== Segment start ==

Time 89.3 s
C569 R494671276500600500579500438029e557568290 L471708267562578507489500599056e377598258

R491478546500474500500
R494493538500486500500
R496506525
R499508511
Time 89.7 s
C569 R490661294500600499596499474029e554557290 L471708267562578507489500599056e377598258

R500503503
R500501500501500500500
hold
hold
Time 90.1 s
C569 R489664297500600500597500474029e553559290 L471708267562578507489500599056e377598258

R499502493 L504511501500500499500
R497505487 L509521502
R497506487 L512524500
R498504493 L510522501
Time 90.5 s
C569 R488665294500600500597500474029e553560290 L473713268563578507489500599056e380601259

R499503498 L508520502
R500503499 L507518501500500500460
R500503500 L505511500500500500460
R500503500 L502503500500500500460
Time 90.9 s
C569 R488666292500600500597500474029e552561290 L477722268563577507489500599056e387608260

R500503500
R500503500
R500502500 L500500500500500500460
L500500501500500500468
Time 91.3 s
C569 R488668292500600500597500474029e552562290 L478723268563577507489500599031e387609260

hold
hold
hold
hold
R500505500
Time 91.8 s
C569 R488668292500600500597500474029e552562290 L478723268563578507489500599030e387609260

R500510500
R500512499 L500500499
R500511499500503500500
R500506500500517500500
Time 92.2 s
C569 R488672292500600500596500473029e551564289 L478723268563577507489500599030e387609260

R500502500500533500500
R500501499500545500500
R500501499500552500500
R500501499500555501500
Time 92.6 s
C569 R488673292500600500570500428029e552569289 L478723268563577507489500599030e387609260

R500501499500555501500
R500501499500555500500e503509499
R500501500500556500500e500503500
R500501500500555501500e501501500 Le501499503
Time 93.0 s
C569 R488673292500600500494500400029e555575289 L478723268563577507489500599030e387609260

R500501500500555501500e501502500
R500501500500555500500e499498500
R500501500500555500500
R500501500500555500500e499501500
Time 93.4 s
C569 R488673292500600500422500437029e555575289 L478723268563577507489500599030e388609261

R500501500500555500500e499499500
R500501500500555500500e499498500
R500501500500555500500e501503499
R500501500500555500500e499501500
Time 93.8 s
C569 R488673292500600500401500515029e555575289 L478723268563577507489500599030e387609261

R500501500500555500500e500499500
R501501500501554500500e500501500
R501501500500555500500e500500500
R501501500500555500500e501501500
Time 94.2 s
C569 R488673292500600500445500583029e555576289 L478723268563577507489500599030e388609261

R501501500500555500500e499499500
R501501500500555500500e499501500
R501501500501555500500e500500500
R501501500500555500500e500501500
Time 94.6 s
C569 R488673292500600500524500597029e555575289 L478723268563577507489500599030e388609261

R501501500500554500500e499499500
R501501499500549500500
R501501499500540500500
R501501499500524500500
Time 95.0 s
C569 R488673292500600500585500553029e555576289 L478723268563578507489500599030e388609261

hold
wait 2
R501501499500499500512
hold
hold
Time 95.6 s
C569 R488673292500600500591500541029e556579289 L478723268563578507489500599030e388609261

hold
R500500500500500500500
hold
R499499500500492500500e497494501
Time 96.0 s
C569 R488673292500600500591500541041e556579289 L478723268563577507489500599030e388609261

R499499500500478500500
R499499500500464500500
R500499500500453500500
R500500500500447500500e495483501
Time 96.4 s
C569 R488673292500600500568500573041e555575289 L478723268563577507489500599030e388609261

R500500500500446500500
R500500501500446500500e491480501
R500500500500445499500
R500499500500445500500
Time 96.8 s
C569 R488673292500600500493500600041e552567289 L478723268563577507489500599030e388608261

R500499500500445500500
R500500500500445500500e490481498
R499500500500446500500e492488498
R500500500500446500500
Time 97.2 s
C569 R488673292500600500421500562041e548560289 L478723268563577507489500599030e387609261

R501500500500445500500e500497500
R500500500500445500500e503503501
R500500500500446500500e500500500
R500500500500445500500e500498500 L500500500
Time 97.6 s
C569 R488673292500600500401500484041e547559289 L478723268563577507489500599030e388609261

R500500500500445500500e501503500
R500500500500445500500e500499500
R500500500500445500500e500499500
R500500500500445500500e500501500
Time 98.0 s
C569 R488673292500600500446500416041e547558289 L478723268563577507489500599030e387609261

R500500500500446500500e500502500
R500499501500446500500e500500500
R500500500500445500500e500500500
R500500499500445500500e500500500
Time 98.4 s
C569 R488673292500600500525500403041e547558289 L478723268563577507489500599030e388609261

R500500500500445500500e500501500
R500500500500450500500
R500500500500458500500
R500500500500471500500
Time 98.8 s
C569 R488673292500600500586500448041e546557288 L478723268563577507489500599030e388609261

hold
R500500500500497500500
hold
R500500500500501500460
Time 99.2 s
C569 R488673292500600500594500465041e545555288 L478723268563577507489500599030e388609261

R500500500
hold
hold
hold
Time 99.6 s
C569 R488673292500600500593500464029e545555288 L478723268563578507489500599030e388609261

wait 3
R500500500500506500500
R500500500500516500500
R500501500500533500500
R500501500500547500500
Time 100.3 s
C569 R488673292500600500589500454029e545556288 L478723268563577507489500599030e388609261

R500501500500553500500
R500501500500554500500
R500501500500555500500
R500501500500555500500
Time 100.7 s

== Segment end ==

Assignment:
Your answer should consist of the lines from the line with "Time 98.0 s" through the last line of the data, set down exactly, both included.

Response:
Time 98.0 s
C569 R488673292500600500446500416041e547558289 L478723268563577507489500599030e387609261

R500500500500446500500e500502500
R500499501500446500500e500500500
R500500500500445500500e500500500
R500500499500445500500e500500500
Time 98.4 s
C569 R488673292500600500525500403041e547558289 L478723268563577507489500599030e388609261

R500500500500445500500e500501500
R500500500500450500500
R500500500500458500500
R500500500500471500500
Time 98.8 s
C569 R488673292500600500586500448041e546557288 L478723268563577507489500599030e388609261

hold
R500500500500497500500
hold
R500500500500501500460
Time 99.2 s
C569 R488673292500600500594500465041e545555288 L478723268563577507489500599030e388609261

R500500500
hold
hold
hold
Time 99.6 s
C569 R488673292500600500593500464029e545555288 L478723268563578507489500599030e388609261

wait 3
R500500500500506500500
R500500500500516500500
R500501500500533500500
R500501500500547500500
Time 100.3 s
C569 R488673292500600500589500454029e545556288 L478723268563577507489500599030e388609261

R500501500500553500500
R500501500500554500500
R500501500500555500500
R500501500500555500500
Time 100.7 s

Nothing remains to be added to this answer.